Getting in touch with us
Q: What is this?
A: This is the first-ever sequencing of the United Nations Sustainable Development Goals. We surveyed experts around the world to develop the right, most sensible order in which to tackle all 17 SDGs.
Q: Why did you do this?
A: It has been estimated it will cost upwards of US $45 trillion over 15 years to fulfill the SDGs and meet their many targets. But funding currently flows unevenly and in directions determined almost exclusively by personal or organizational interests. We contend that funding - and the efforts it enables - will be much more effective if directed in a more logical sequence: Step 1 facilitates Step 2; Step 2 facilitates Step 3; etc. We hope that this and subsequent logical sequences will inform the development of national and international policy, and of large-scale, long-term investment strategies. Here's an op-ed about why this matters: There's a Right Order to Saving the World. And here's an overview of the project from the OECD: Where to Start with the SDGs?

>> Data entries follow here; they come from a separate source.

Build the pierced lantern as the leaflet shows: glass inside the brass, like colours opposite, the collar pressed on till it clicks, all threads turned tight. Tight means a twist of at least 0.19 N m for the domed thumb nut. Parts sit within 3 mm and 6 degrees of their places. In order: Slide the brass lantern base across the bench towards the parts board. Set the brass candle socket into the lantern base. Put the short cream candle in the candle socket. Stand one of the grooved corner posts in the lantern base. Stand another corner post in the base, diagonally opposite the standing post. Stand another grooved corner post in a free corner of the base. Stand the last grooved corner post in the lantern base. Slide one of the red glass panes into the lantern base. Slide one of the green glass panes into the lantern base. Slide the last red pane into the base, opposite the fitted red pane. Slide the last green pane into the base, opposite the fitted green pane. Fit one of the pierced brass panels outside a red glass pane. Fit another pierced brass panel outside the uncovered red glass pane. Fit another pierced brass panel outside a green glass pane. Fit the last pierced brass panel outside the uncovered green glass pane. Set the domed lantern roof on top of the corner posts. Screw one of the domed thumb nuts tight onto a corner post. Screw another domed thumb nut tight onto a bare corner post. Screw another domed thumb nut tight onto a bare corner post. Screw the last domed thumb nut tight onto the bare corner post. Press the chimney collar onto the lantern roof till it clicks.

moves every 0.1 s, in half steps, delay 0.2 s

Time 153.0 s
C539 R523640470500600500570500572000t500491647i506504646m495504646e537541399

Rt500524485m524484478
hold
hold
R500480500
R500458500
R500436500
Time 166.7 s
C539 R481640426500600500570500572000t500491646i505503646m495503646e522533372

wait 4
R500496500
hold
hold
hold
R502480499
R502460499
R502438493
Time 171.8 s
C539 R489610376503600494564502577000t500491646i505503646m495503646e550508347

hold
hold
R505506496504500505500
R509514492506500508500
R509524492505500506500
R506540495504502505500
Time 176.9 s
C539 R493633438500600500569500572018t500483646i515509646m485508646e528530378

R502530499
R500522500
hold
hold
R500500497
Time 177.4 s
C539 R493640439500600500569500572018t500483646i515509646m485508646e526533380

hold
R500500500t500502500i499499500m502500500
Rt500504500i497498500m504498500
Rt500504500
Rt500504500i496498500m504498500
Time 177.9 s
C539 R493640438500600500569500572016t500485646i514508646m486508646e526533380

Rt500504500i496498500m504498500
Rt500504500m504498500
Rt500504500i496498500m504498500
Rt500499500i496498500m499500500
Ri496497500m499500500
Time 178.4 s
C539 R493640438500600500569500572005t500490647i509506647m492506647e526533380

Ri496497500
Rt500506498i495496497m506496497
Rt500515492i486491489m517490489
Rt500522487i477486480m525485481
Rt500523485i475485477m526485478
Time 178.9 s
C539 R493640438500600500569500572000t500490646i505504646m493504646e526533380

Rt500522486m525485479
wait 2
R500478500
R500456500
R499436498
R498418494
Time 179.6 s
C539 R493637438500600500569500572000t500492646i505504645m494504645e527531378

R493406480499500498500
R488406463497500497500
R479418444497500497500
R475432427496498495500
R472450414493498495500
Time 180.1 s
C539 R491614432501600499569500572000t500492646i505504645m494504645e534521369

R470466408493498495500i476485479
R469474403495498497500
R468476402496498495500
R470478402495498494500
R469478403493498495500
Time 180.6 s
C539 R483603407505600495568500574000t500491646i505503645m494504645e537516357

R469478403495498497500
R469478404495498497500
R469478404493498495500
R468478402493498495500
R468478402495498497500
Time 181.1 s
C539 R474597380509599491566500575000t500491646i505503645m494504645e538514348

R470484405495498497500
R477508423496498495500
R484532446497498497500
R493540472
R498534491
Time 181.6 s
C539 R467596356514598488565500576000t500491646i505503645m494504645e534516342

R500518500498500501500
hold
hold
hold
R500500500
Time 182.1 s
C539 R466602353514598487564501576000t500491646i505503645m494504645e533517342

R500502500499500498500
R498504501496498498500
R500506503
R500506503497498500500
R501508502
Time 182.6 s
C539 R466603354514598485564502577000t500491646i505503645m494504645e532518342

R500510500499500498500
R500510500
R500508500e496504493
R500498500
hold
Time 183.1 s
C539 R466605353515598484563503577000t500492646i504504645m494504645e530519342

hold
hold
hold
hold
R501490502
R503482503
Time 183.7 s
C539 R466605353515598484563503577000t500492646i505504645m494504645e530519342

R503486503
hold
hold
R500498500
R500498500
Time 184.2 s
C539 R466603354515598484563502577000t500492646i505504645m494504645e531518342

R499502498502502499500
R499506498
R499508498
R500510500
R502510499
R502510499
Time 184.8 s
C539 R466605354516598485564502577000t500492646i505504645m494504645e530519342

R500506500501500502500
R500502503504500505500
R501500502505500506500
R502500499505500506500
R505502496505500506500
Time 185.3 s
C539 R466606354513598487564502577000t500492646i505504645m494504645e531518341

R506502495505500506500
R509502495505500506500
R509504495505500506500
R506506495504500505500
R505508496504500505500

Q: Seriously, there was no sequencing before this?
A: No, there was no sequencing before this. There have been multiple efforts to establish priorities within the 17 SDGs, based on cost-benefit or issue priorities of particular organizations. But this is the first holistic, issue-agnostic progression of steps to meet all SDGs.
Q: What are the SDGs?
A: The SDGs were ratified in 2015 by all 193 member states of the United Nations to guide global efforts to end poverty, protect the planet and ensure prosperity for all. They serve as a 15-year roadmap for governments, foreign aid agencies, multilateral organizations, grassroots groups and others involved in international development. If you need more information about the SDGs, the UN's SDG Knowledge Platform is probably the best place to start.
Q: Who are you exactly?
A: We are a multinational team, led by Jeff Leitner, a Bretton Woods II Fellow at New America and principal in GreenHouse. The team includes OECD, particularly William Hynes and Simon Scott; colleagues with Bretton Woods II, particularly Dr. Tomicah Tillemann and Victoria Marlin; colleagues at GreenHouse; Dr. Sean Hogan; and Mark Skinner.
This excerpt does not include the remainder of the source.